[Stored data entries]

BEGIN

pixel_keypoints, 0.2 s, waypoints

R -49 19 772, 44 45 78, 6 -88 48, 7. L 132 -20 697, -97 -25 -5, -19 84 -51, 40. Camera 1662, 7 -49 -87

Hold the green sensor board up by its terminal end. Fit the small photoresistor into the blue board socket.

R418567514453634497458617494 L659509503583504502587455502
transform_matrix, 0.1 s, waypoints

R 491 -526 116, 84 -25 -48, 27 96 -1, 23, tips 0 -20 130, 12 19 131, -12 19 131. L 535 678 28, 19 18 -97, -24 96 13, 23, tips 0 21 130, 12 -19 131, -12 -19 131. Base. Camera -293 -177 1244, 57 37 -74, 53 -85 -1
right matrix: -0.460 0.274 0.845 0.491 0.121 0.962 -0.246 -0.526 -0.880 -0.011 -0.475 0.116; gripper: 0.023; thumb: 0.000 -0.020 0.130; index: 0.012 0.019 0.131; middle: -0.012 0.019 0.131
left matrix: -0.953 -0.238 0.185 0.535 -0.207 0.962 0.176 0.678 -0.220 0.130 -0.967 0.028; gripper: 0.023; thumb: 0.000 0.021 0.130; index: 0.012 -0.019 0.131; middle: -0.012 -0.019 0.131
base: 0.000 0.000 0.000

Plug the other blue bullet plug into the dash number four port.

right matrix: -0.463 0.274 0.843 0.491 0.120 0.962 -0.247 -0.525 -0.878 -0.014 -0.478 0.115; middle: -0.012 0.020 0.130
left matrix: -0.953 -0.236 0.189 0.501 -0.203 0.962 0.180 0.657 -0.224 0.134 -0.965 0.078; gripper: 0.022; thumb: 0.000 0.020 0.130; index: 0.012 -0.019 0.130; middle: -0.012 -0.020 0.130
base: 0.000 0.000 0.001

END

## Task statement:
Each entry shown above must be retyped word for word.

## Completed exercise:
pixel_keypoints, 0.2 s, waypoints

R -49 19 772, 44 45 78, 6 -88 48, 7. L 132 -20 697, -97 -25 -5, -19 84 -51, 40. Camera 1662, 7 -49 -87

Hold the green sensor board up by its terminal end. Fit the small photoresistor into the blue board socket.

R418567514453634497458617494 L659509503583504502587455502
transform_matrix, 0.1 s, waypoints

R 491 -526 116, 84 -25 -48, 27 96 -1, 23, tips 0 -20 130, 12 19 131, -12 19 131. L 535 678 28, 19 18 -97, -24 96 13, 23, tips 0 21 130, 12 -19 131, -12 -19 131. Base. Camera -293 -177 1244, 57 37 -74, 53 -85 -1
right matrix: -0.460 0.274 0.845 0.491 0.121 0.962 -0.246 -0.526 -0.880 -0.011 -0.475 0.116; gripper: 0.023; thumb: 0.000 -0.020 0.130; index: 0.012 0.019 0.131; middle: -0.012 0.019 0.131
left matrix: -0.953 -0.238 0.185 0.535 -0.207 0.962 0.176 0.678 -0.220 0.130 -0.967 0.028; gripper: 0.023; thumb: 0.000 0.021 0.130; index: 0.012 -0.019 0.131; middle: -0.012 -0.019 0.131
base: 0.000 0.000 0.000

Plug the other blue bullet plug into the dash number four port.

right matrix: -0.463 0.274 0.843 0.491 0.120 0.962 -0.247 -0.525 -0.878 -0.014 -0.478 0.115; middle: -0.012 0.020 0.130
left matrix: -0.953 -0.236 0.189 0.501 -0.203 0.962 0.180 0.657 -0.224 0.134 -0.965 0.078; gripper: 0.022; thumb: 0.000 0.020 0.130; index: 0.012 -0.019 0.130; middle: -0.012 -0.020 0.130
base: 0.000 0.000 0.001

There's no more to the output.